What is the connection between a comet and human stupidity?

Netflix's blockbuster is very timely as science is ignored by politicians and reduced to conspiracy by the masses, so the 138-minute film is a must-watch for all family members who are not restricted by age.

"Don't Look Up" brings to the fore two astronomers, who discover a comet hurtling toward Earth and try to warn the government, media, and everyone that something must be done to prevent a collision with our planet. The scholars’ desperation grows by the day, because no one takes them seriously - the president, under a strong influence of an oligarch, is in the heat re-election, journalists who have promised coverage are more concerned with high ratings, and common people feel it’s about a new conspiracy.

Deja vu

Does this story sound familiar? We saw something similar during the pandemic: leaders swearing there was no cause for concern, media mixing fakes with facts, and high school graduates explaining the role of vaccines through the lens of genetic mutations.

A comet heading towards a planet at a speed of tens of thousands of kilometers per hour should be a very serious thing, but screenwriters Adam McKay and David Sirota inserted funny moments into the movie. Some comic sequences make viewers forget for a few moments that it’s actually about the apocalypse.

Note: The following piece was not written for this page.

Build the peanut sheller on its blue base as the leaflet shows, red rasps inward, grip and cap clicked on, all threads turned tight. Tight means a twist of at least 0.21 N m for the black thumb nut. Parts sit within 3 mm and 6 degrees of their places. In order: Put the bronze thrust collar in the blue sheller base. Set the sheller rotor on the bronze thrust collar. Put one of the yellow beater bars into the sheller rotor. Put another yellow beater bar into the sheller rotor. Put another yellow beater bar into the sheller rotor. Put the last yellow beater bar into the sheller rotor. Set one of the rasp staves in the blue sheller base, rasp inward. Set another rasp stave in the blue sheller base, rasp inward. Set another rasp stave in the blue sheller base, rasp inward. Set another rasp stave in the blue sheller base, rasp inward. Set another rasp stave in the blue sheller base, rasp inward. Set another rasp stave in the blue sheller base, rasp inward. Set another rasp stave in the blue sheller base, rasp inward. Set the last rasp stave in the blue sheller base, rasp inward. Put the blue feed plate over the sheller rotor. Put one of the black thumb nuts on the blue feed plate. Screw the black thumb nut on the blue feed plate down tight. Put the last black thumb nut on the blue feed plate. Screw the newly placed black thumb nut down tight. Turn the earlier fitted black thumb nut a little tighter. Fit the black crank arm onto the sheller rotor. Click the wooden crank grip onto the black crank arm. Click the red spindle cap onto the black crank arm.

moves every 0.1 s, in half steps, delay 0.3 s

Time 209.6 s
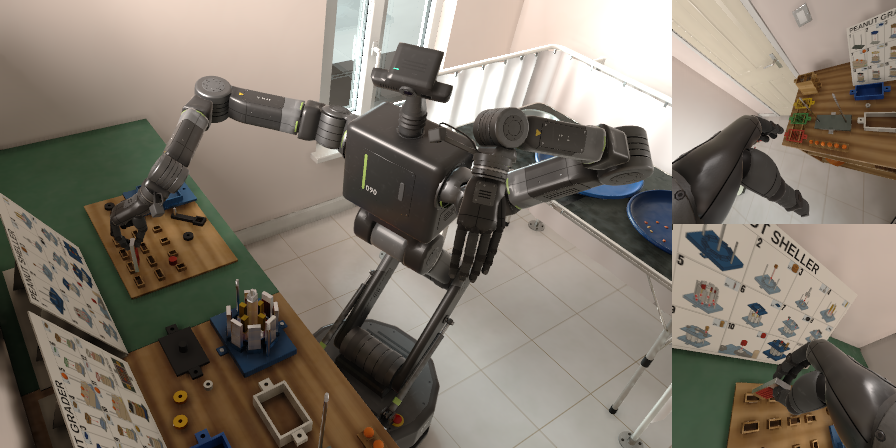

The nation’s president, for example, enjoys the margin of error of about 1% of astronomers' calculations and overlooks the other almost 99% of the certainty that the impact will occur. The oligarch who sponsored her election doesn't mind that a third of the rockets and robots he had sent to collect ore from the comet have gone out of commission prematurely.

The hosts of the TV show, who are in a constant exchange of cheap jokes, are bothered by the guests’ look, but don't care for what they say.

In essence we get a cocktail of chiseled linguistics, twisted mathematics, distorted reality.

The freedom to choose what to hear and see has allowed people to select the channels of communication that are suitable for their own beliefs, expectations and fears, that are the least disturbing, and this informational comfort causes them to lose their sense of reality and state of alert to external dangers.

It is that state of alertness that our ancestors had developed for more than hundreds of thousands of years and thanks to which we have survived as a species.

Ancient Greeks on anticipatory thinking

As an example, we will refer to global warming - another overlooked disaster. One of the problems that’s been largely ignored is the role of humans in climate change. The first debates about the impact of people on climate were documented in Ancient Greece in 1200 BC – 300 AD. Greek philosophers wondered if drying up swamps and cutting down forests had anything to do with the timing and intensity of rainfalls. 

More recently, in 1896 the Swede Svante Arrhenius became the first scientist to imagine how humans can modify the climate on a global scale. He published a paper with figures and arguments how carbon dioxide emissions could warm the planet. 

The first article in the media about rising temperatures as a result of burning coal was published in the American magazine Popular Mechanics in 1912. 

And in 1957, scientist Roger Revelle told the whole world - after completing two major experiments - that the oceans would be unable to absorb the entire volume of carbon dioxide emitted by world industry. 

Scientists rang the alarm bells at the Conference on Atmospheric Change in Toronto, Canada, in 1988.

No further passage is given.